The reason I suggest fully manual is the meter may be looking at sky, it may be looking at aircraft. It doesn't know, it just picks exposure for the light it sees, and you'll end up with some frames sharply underexposed if you let the camera meter every shot. If you shoot RAW, you can compensate in post, though. I'll repeat my meter-something-distant settings check between acts to keep it right during the day.

Shoot the slowest shutter you can get away with on propeller aircraft. You're looking to blur the prop, not freeze it. That's where your panning practice ahead of time comes in.
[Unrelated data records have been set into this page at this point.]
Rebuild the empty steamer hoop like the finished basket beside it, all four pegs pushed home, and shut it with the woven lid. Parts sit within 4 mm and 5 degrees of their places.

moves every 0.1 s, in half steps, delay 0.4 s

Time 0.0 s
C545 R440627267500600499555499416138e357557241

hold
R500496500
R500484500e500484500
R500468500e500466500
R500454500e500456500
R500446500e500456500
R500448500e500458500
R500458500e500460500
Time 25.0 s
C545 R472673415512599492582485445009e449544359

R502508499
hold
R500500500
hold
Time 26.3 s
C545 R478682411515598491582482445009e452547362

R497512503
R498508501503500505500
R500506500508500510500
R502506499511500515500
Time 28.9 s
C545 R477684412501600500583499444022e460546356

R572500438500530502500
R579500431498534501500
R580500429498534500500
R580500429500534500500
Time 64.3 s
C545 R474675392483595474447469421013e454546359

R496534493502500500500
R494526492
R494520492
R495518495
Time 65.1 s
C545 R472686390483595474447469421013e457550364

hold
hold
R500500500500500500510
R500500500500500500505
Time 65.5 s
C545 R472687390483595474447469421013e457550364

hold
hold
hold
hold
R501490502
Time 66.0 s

On jets, go to 1/2000th or even faster to ensure sharp freeze and no motion blur. If fully manual, don't forget to adjust aperture to match.

Finally, focusing. the D3300 only has 11 focus points, so it doesn't cover the viewfinder very well. If you're not centered on the aircraft, the camera may well try to hunt its focus. I know when I upgraded years ago from a D5000 (11 points) to a D7000, the 39-point system made a HUGE difference in the responsiveness of the autofocus system. Consider turning autofocus off, focusing ahead of time on something out toward the middle of the field and leaving the focus there.
Last edited by wfooshee on Mon Aug 26, 2019 4:25 pm, edited 3 times in total.